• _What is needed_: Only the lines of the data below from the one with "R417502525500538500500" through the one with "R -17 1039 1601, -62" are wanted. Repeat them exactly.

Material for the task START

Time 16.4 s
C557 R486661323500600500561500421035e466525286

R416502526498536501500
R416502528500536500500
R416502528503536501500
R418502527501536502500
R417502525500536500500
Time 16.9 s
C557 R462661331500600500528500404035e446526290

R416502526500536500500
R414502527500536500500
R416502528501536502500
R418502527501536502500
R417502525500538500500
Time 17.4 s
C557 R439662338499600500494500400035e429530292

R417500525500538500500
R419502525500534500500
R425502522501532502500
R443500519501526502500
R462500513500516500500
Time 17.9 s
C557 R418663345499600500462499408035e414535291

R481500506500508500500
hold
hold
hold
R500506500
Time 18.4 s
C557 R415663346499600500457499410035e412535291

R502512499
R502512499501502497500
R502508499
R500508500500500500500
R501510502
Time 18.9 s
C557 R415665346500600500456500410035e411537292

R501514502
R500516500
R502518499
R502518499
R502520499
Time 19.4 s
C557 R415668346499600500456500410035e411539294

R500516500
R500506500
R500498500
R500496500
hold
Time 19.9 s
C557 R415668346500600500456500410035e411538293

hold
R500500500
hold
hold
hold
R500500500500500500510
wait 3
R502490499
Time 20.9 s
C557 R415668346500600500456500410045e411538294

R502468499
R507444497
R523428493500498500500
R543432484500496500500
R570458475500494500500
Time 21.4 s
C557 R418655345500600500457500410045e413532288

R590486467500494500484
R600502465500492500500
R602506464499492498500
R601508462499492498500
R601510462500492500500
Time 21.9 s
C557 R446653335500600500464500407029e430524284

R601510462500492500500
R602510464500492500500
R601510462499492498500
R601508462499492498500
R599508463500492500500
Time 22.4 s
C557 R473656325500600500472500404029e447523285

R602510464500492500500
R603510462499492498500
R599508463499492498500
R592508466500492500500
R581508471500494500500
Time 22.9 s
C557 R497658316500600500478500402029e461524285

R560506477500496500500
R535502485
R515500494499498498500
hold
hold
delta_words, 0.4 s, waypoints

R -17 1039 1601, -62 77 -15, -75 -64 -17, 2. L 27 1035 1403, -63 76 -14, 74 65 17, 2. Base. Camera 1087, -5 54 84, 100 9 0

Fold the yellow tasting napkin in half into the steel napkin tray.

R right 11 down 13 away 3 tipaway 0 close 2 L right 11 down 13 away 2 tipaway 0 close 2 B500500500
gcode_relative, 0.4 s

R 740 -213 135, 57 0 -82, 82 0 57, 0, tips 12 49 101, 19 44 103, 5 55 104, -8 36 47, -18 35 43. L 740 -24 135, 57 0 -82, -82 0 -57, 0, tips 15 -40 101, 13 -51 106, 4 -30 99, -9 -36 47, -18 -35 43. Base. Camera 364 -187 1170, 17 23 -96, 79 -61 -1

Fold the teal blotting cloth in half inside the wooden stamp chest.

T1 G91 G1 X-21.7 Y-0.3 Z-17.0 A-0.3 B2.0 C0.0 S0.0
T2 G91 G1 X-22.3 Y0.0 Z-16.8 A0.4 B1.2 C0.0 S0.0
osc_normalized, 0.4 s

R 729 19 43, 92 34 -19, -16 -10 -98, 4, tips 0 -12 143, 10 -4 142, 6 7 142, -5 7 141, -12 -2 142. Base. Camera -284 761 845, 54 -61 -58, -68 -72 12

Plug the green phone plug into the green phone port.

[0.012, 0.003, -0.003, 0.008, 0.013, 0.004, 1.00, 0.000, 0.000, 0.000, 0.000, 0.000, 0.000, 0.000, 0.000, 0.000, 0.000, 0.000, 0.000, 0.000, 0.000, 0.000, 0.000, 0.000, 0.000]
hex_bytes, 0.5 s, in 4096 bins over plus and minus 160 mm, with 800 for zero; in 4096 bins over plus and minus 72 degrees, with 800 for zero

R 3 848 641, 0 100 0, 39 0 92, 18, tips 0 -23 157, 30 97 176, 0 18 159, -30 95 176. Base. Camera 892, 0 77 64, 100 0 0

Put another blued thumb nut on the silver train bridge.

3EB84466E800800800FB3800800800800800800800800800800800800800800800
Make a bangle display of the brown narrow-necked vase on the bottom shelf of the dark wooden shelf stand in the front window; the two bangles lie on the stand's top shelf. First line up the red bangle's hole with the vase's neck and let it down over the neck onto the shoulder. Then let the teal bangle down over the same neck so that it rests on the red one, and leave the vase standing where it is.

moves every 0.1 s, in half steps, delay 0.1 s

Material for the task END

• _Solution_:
R417502525500538500500
Time 17.4 s
C557 R439662338499600500494500400035e429530292

R417500525500538500500
R419502525500534500500
R425502522501532502500
R443500519501526502500
R462500513500516500500
Time 17.9 s
C557 R418663345499600500462499408035e414535291

R481500506500508500500
hold
hold
hold
R500506500
Time 18.4 s
C557 R415663346499600500457499410035e412535291

R502512499
R502512499501502497500
R502508499
R500508500500500500500
R501510502
Time 18.9 s
C557 R415665346500600500456500410035e411537292

R501514502
R500516500
R502518499
R502518499
R502520499
Time 19.4 s
C557 R415668346499600500456500410035e411539294

R500516500
R500506500
R500498500
R500496500
hold
Time 19.9 s
C557 R415668346500600500456500410035e411538293

hold
R500500500
hold
hold
hold
R500500500500500500510
wait 3
R502490499
Time 20.9 s
C557 R415668346500600500456500410045e411538294

R502468499
R507444497
R523428493500498500500
R543432484500496500500
R570458475500494500500
Time 21.4 s
C557 R418655345500600500457500410045e413532288

R590486467500494500484
R600502465500492500500
R602506464499492498500
R601508462499492498500
R601510462500492500500
Time 21.9 s
C557 R446653335500600500464500407029e430524284

R601510462500492500500
R602510464500492500500
R601510462499492498500
R601508462499492498500
R599508463500492500500
Time 22.4 s
C557 R473656325500600500472500404029e447523285

R602510464500492500500
R603510462499492498500
R599508463499492498500
R592508466500492500500
R581508471500494500500
Time 22.9 s
C557 R497658316500600500478500402029e461524285

R560506477500496500500
R535502485
R515500494499498498500
hold
hold
delta_words, 0.4 s, waypoints

R -17 1039 1601, -62 77 -15, -75 -64 -17, 2. L 27 1035 1403, -63 76 -14, 74 65 17, 2. Base. Camera 1087, -5 54 84, 100 9 0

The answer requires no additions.